[libcxx-commits] [PATCH] D116613: [libc++] Refactor stride_counting_iterator

Louis Dionne via Phabricator via libcxx-commits libcxx-commits at lists.llvm.org
Tue Jan 18 08:12:10 PST 2022


ldionne accepted this revision as: libc++.
ldionne added a comment.
This revision is now accepted and ready to land.

Will ship once CI is green, thanks for the discussion @Quuxplusone .



================
Comment at: libcxx/test/support/test_iterators.h:703
 
     stride_counting_iterator() = default;
 
----------------
Quuxplusone wrote:
> ldionne wrote:
> > Quuxplusone wrote:
> > > I believe your intent here was (or should have been ;))
> > > ```
> > >   explicit stride_counting_iterator() requires std::default_initializable<It> = default;
> > > ```
> > > because after all your efforts to make `cpp17_input_iterator<int*>` non-default-constructible, it wouldn't make sense if `stride_counting_iterator<cpp17_input_iterator<int*>>` were default-constructible again.
> > > 
> > > However, I think this also highlights an obstacle with this entire design (both old and new). You want `stride_counting_iterator<It>` to expose all the same API surface as `It`, but wrapped, and that's just physically very hard to achieve — requires all this metaprogramming.
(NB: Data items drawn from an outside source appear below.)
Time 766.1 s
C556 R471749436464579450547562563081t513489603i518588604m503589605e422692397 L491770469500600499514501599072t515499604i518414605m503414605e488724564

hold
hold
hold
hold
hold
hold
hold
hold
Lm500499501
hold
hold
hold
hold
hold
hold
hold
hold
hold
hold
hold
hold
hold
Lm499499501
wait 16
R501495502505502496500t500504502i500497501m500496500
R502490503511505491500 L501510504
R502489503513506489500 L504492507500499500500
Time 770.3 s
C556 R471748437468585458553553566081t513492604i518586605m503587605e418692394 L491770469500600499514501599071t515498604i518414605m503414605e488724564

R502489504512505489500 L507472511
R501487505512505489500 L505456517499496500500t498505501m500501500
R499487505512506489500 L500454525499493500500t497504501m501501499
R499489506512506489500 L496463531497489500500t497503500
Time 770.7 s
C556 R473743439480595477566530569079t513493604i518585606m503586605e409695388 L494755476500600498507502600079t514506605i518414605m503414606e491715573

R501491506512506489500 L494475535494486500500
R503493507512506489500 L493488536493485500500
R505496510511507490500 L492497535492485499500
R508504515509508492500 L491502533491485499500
I can't help wondering if there's a simpler approach.
> > > Have you tried simply writing a `stride_counter<T*>` that wraps a pointer and is always contiguous, and then using types like `forward_iterator<stride_counter<T*>>` in the tests (instead of `stride_counter<forward_iterator<int*>>`)?  That violates our previously unwritten rule that `forward_iterator<It>` is only ever instantiated with `T*`; but it doesn't violate it //too// much, does it? Or do we end up with tons of cryptic errors?
> > I'm going to take the `requires default_initializable` change. I think trying to commute the stride counting and the forward-iteratorness (or other archetype) is a great idea. I've vaguely considered it in the past too, but it seemed like a lot of work upfront and I could hardly justify it to myself.
> > 
> > I still think this patch is an improvement as-is, so I'd like to land it without expanding the scope so much. I think we can get to where we both want incrementally. First, we can make `base()` call itself recursively so that it unwraps all levels of iterator-ness. Then, we can try to commute `stride_counting_iterator`.
> > I still think this patch is an improvement as-is, so I'd like to land it without expanding the scope so much. I think we can get to where we both want incrementally.
> 
> Ack, and go ahead.
> 
> What follows is just preemptive nitpicking/punditry on the rest of your plan:
> 
> > First, we can make base() call itself recursively so that it unwraps all levels of iterator-ness.
> 
> I don't think we want base() to call itself recursively. I've discussed an exactly isomorphic problem with the author of https://oleksandrkvl.github.io/2021/10/11/projected-ranges.html — he calls the single step `.base()` and the recursive version `.root()`. I maintain that `.root()` is simply useless in generic code: You get a gift. You put it inside a box, maybe several nested boxes. Then you call `.root()` to unwrap all the boxes — but you won't get back your original gift //in the case that your original gift was itself wrapped in a box.//
> Instead, I think we want each test iterator to have a clear idea of how it's supposed to be used: e.g. what is its type parameter supposed to be (only `T*`? any test iterator from the prior level? any test iterator at all? any //iterator// at all?). Then, its ADL `base(x)` won't need to be recursive; it should have a clear idea of exactly how many layers (if any) need to be unwrapped and/or re-applied inside `base`.
> 
> I still think it makes sense to have `base(sentinel_wrapper<forward_iterator<T*>>)` return `T*` instead of `forward_iterator<T*>`. But it's not going to do that because "recursion"; it's going to do that because we want `base(it) == base(sent)` to be well-formed.
> 
> > Then, we can try to commute stride_counting_iterator.
> 
> +1.
> I still think it makes sense to have `base(sentinel_wrapper<forward_iterator<T*>>)` return `T*` instead of `forward_iterator<T*>`. But it's not going to do that because "recursion"; it's going to do that because we want `base(it) == base(sent)` to be well-formed.

Interesting, but in that case I would argue that defining `base(T*)` as being the identity is breaking this philosophy. `base(T*)` is acting exactly as the "end of the recursion" in our unwrapping right now, and it's really convenient. Maybe defining `base(T*)` won't be necessary at all if we use your approach?